The disclosure from Ukraine’s CERT-UA said the activity was tied to a cluster tracked as UAC-0247, with the campaign’s origins still unknown. The first stage started with an email that urged recipients to click a link that redirected to either a compromised site or a fake site built with AI tools.

In both cases, the goal was to download and run a Windows Shortcut file that launched an HTA through mshta.exe. The HTA then showed a decoy form while fetching a second payload that injected shellcode into a legitimate process, including runtimeBroker.exe.

The report said some incidents used a two-stage loader and a final payload that was compressed and encrypted. Other components included a reverse shell called RAVENSHELL, the AGINGFLY remote access malware, and a PowerShell script named SILENTLOOP that could run commands, update configuration and locate command and control servers.

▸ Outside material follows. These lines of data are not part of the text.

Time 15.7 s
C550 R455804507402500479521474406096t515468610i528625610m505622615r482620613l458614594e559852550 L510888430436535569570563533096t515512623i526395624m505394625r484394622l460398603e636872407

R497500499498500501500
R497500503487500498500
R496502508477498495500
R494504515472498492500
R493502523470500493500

Investigators also found open-source tools used for reconnaissance, lateral movement and data theft, including ChromElevator, ZAPiXDESK, RustScan, Ligolo-Ng, Chisel and XMRig. In a separate line of attack, malicious ZIP files sent through Signal were designed to drop AGINGFLY using DLL side-loading.

WHY IT MATTERS

The campaign shows how common file types and trusted system utilities can be used together to deliver malware into sensitive organizations. The disclosure also highlights the risk to communications and authentication data stored in browsers and messaging apps, especially when users are persuaded to open files from phishing messages.